20.08.2022, 09:48
(20.08.2022, 09:12)aj_runner schrieb: Insgesamt habe ich den Eindruck, dass durch die Heim-EM Kräfte freigesetzt werden, die sonst verborgen bleiben. Es ist doch einigen gelungen, eine Runde weiter oder ins Finale zu kommen, wo es am Ende eng wurde und sie sich doch noch durchgesetzt haben. Viele blieben aber nur im Rahmen ihrer Möglichkeiten, dazu zähle ich z.B. die Kugelstoßerinnen. Gambetta hätte mir ihrer Hallenleistung Bronze erreicht. Man muss die Chance auch am Schopfe packen können, wie es z.B. Koko und Gina gemacht hatten.Potye würde ich ungeachtet der 2,30 bei der DM auch zu den "über sich hinausgewachsenen" zählen. Bei ihm oder Pudenz habe ich schon den Eindruck, dass in Eugene auch das Mentale bessere Ergebnisse verhinderten. Die schlechten Bedingungen im Hoch haben Potye anscheinend eher angespornt.
Allerdings ist kaum jemand über sich hinausgewachsen. Mir fallen dazu Richard Ringer und Miriam Dattke im Marathon ein. Krafzik hätte sie die letzte Hürde gepackt, wäre auch so jemand gewesen. Ansonsten fallen mir dazu nur noch Pudenz und die 4 x 1 ein. Wann hatte zuletzt eine 4x1-Staffel m/w beim Saisonhöhepunkt die beste Leistung erbracht?

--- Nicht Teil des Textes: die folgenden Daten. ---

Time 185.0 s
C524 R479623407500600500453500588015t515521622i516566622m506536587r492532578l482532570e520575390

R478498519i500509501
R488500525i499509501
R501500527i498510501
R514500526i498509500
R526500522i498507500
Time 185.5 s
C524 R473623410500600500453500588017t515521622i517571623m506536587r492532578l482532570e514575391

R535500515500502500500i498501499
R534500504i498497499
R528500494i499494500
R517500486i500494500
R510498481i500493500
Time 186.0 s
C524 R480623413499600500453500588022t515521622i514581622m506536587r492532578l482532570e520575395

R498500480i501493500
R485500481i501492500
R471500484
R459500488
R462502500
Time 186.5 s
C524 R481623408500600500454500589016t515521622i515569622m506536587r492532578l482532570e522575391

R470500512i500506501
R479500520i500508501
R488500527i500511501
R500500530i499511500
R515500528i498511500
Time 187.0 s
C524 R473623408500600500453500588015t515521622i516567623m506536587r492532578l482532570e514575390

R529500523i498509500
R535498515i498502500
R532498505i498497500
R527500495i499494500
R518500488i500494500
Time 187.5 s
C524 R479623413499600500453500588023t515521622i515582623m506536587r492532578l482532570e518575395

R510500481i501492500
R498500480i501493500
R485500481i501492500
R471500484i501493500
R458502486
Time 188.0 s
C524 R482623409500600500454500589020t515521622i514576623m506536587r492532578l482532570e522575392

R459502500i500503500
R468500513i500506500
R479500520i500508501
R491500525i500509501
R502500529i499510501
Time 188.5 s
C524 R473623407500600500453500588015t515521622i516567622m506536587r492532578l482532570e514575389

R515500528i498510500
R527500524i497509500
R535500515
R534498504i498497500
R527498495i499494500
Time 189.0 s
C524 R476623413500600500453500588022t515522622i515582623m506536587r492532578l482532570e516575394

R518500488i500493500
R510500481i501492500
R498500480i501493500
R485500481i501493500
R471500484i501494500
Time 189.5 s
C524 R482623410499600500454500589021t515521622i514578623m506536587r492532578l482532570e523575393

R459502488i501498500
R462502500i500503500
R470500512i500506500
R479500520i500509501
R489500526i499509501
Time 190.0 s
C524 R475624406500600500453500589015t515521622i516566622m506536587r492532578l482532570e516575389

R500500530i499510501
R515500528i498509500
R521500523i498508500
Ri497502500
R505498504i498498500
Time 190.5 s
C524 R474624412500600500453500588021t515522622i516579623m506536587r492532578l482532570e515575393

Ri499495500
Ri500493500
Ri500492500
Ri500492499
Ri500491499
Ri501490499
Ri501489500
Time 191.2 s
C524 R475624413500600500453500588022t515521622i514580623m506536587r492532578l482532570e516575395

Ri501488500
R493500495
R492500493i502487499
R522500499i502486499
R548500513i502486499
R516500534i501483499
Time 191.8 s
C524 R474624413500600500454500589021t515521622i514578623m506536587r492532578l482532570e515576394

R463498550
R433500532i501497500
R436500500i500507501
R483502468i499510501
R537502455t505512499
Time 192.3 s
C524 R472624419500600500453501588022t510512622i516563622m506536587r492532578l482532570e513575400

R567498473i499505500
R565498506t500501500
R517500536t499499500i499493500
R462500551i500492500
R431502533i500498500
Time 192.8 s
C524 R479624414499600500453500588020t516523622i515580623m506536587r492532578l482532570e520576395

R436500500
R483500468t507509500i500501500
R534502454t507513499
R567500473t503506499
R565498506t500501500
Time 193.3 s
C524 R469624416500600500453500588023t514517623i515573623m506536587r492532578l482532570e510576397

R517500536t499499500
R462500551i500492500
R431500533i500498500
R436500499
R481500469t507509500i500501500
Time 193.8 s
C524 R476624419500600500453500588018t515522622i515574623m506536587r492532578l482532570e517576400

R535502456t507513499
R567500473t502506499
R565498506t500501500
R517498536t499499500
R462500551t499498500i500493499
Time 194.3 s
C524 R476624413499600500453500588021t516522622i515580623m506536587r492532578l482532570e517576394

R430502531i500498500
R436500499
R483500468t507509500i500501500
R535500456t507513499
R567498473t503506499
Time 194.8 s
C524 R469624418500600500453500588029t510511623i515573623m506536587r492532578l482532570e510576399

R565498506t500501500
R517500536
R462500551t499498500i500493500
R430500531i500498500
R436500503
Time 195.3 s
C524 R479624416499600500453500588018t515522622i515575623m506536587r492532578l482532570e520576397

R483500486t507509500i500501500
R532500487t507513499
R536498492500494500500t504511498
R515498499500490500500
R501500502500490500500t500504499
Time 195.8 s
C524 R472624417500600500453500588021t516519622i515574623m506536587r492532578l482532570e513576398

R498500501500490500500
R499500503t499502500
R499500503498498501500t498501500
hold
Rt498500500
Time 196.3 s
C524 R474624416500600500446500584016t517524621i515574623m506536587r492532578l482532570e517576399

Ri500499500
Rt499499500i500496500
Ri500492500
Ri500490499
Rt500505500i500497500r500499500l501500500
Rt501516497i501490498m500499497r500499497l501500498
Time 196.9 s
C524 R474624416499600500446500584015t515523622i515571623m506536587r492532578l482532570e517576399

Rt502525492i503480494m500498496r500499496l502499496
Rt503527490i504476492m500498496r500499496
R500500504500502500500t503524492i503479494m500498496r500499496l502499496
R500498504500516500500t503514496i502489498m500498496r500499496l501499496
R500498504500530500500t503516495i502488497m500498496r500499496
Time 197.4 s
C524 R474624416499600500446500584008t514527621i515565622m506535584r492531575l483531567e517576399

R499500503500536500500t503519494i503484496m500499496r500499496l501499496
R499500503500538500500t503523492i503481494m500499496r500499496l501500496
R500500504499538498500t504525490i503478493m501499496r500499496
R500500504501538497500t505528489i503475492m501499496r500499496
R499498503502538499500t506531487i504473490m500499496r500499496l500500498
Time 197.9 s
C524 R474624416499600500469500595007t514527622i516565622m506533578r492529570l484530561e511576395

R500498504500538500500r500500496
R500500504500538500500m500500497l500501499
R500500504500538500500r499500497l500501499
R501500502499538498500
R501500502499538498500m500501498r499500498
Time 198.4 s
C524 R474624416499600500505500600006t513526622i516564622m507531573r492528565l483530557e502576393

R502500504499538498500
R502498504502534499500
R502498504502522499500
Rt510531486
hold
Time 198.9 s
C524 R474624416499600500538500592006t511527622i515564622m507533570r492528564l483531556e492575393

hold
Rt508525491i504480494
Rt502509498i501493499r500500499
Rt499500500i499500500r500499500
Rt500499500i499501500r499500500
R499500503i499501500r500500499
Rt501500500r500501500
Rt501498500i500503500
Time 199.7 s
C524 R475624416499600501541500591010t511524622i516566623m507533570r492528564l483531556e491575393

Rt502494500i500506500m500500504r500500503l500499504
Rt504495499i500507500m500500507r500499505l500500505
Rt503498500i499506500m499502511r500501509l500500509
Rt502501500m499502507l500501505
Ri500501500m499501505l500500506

Bei Krafzik fehlt wohl auch noch ein Tick Erfahrung in der Disziplin. Abuaku und Eckhardt hatten einfach Pech, 3 100tel oder 3 Zentimeter sind weder planbar noch durch Willensstärke zu zwingen. Bebendorf hat auch die richtige Renn-Einstellung, aber fehlt halt läuferisch noch ein bißchen. Wie Klein ihre Plazierung einschätzt, weiß ich nicht; es ist ein solides Ergebnis, aber halt auch kein positiver Ausreißer. Sie ist m.E. jemand, dem ein Rennverlauf fürs Optimum etwas entgegen kommen muss. Offensiv selbst gestalten traut sie sich anscheinend nur, wenn sie halbwegs sicher weiß, dass sie überlegen ist, wie bei DM oder damals Universiade.
Da die vielen 4.-8. Plätze vielleicht etwas enttäuscht haben (und ich meine ebenfalls, dass der DLV bei "Außenseiterchancen" eine miserable Verwertungsquote hat), ein kurzer Vergleich:
Bei der sehr erfolgreichen EM 2018 war keine Deutsche in den Finals über 1500m, 400 Hürden oder 800m.
Im Marathon waren die Plazierungen diesmal viel besser, ebenso die jeweils zweitbeste Athletin über 5000 und 10000m.
Über 400m H ist das Niveau diesmals viel höher. Sprunger gewann mit europ. JBL 54,33, das war Krafzik im VL gelaufen.
Bei den Männern waren 2018 die besten Laufplazierungen Traber als 5. und Benitz als 7.; es war kein Mann im Finale über 200m, 400H oder 3000m Hindernis (und Gold im Marathon gab es natürlich auch nicht). Das war diesmal eher besser, wobei das "Loch" von 400-1500m weiterhin schmerzhaft bleibt. (Nils Voigt würde ich eine top 6 noch zutrauen, wenn er die Form vom Frühsommer mindestens halten konnte.)
D.h. der Eindruck, den ich schon bei den WM-Nominierungen hatten (wo dann leider kaum jemand ein Finale erreichte), dass im Bereich "unterhalb" der Medaillen das Niveau in etlichen (Lauf)disziplinen sich verbessert hat, v.a. in der Breite.
Dafür sind einige andere Disziplinen leider, zumal in nur 4 Jahren, entweder deutlich schwächer geworden oder nach wie vor schwach. Beim Siebenkampf muss man wohl auf die nächste Nachwuchsgeneration hoffen, Stabhoch Frauen war D lange eine der besten Nationen, das ist praktisch futsch. Ebenso und noch weniger verständlich (da MK standard) der kurze Hürdensprint.
Kugel hat zwar zumindest bei den Frauen eine erfreuliche Breite, aber die Spitze fehlt nach Schwanitz, noch schlechter bei Kugel und Diskus M. Im Speer hat Weber zwar noch eine gute Chance, aber Hussong und Vetter erst gar nicht dabei. Bei solchen Kerndisziplinen wie Hoch F und Weit M, die auch keine internat. Leistungesexplosion gesehen haben (wie Langhürden), sind die deutschen "Spezialisten" auf MK-Niveau.